Financial access facilitates day-to-day living, and helps families and businesses plan for everything from long-term goals to unexpected emergencies. As accountholders, people are more likely to use other financial services, such as credit and insurance, to start and expand businesses, invest in education or health, manage risk, and weather financial shocks, which can improve the overall quality of their lives.

To bridge this divide between financial institutions and rural consumers, a breed of specialist agents, also known as ‘banking correspondents’ was created. These ‘agents’ were identified to serve the poorer and un-accessed population reaching the financial services to them with the help of Financial Technology, (FinTech) thus aiding financial inclusion without being heavy on the bank’s pockets. Some of the agents also emerged from amongst the rural communities, who were better equipped and moderately literate to understand and dispense the required services, post training.

With the advent of agency banking, great strides have been made toward financial inclusion and 1.2 billion adults worldwide have gotten access to an account since 2011. As on Oct 2018, 69% of adults have an active bank account.
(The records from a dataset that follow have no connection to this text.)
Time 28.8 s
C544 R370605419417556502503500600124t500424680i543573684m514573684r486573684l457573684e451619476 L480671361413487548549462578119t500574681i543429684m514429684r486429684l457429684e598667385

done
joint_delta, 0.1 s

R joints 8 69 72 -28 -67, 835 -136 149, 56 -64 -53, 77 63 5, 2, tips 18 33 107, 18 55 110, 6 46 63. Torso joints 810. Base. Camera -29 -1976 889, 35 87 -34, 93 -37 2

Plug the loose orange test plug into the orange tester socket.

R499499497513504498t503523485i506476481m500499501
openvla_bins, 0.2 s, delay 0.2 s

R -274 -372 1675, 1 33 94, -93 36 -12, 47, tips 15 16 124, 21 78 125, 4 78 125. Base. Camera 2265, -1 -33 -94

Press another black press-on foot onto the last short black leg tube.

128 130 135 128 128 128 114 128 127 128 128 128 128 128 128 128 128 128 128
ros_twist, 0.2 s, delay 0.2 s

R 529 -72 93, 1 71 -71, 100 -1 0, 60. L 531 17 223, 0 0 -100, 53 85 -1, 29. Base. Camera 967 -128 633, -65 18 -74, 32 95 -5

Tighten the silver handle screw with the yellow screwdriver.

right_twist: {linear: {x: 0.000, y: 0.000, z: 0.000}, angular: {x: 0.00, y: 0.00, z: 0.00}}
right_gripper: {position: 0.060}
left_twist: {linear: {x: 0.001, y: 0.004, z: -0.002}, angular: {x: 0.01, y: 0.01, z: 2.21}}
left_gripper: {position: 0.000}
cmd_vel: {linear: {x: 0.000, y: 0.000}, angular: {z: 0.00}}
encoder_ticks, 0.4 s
In most cases the Bank Correspondents engage in offering the following financial services:

  • Customer onboarding and opening of bank accounts
  • Biometric Authentication and e-KYC
  • Cash deposits and withdrawals
  • Collection and preliminary processing of loan applications including verification of primary information/data;
  • Creating awareness about savings and other products and education and advice on managing money and debt counselling;
  • Processing and submission of applications to banks;
  • Disbursal of small value credit, Recovery of principal / collection of interest, Collection of small value deposits
  • Sale of micro insurance/ mutual fund products/ pension products/ other third party products and
  • Receipt and delivery of small value remittances/ other payment instruments.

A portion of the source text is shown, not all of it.